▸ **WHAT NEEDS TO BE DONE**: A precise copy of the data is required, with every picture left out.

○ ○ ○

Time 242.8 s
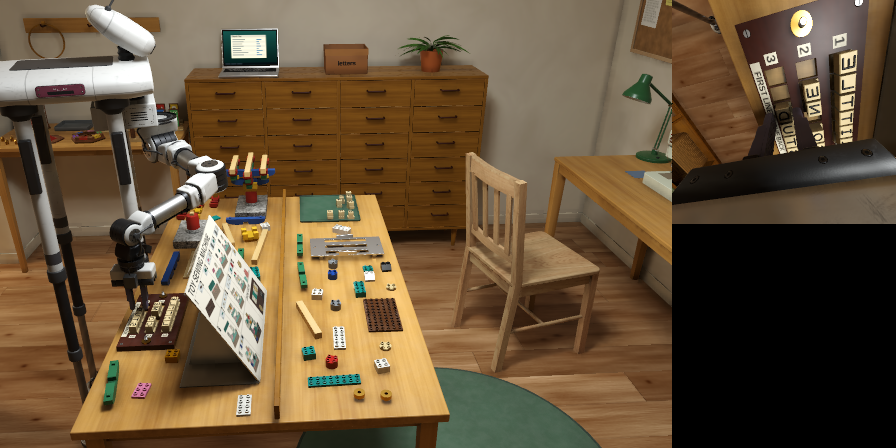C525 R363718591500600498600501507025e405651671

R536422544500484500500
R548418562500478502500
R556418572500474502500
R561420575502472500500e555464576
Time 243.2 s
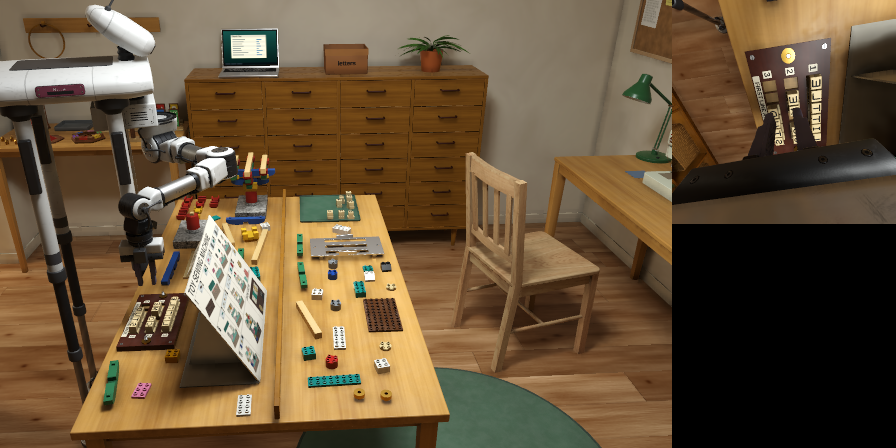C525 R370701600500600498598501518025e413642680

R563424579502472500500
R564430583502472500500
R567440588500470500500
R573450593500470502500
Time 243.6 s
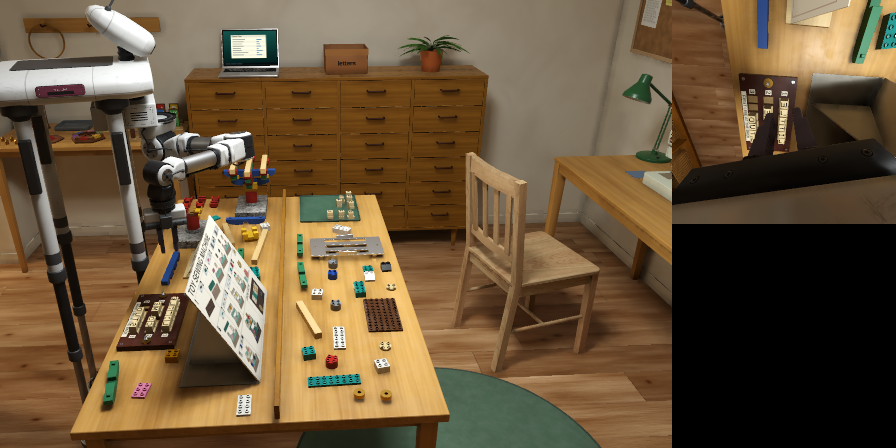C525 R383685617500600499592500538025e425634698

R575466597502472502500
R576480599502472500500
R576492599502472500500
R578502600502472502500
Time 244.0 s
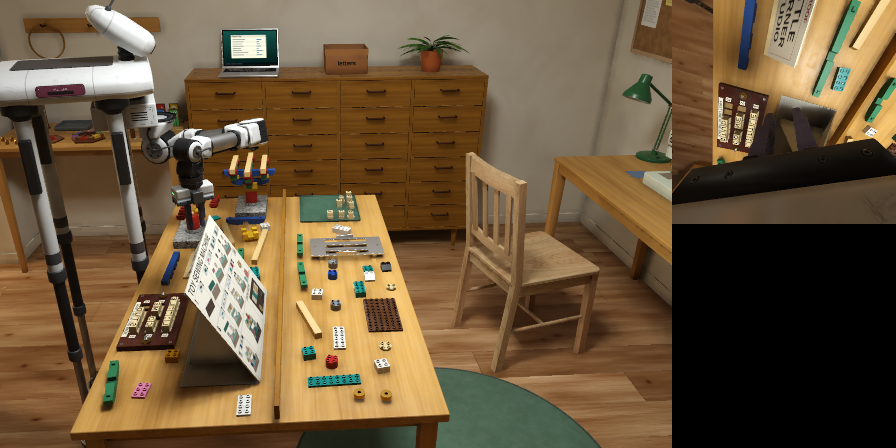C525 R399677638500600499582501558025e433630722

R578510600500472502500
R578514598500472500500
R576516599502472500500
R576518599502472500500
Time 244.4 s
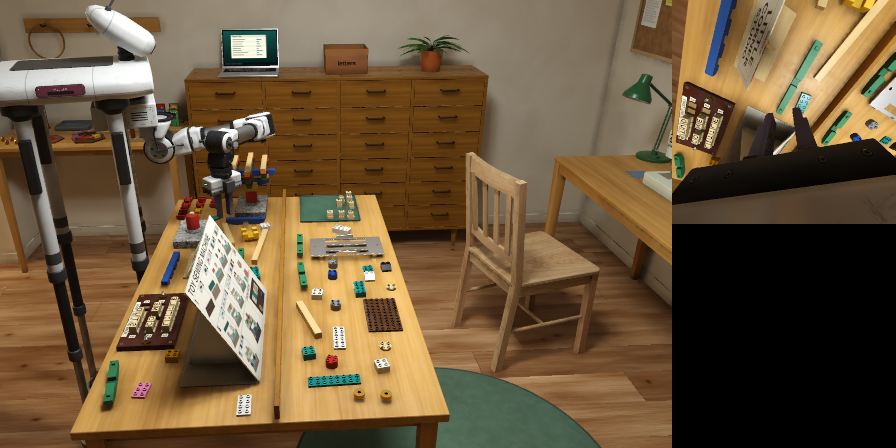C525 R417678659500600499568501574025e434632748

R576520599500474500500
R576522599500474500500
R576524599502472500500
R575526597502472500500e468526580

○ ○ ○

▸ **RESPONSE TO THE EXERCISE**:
Time 242.8 s
C525 R363718591500600498600501507025e405651671

R536422544500484500500
R548418562500478502500
R556418572500474502500
R561420575502472500500e555464576
Time 243.2 s
C525 R370701600500600498598501518025e413642680

R563424579502472500500
R564430583502472500500
R567440588500470500500
R573450593500470502500
Time 243.6 s
C525 R383685617500600499592500538025e425634698

R575466597502472502500
R576480599502472500500
R576492599502472500500
R578502600502472502500
Time 244.0 s
C525 R399677638500600499582501558025e433630722

R578510600500472502500
R578514598500472500500
R576516599502472500500
R576518599502472500500
Time 244.4 s
C525 R417678659500600499568501574025e434632748

R576520599500474500500
R576522599500474500500
R576524599502472500500
R575526597502472500500e468526580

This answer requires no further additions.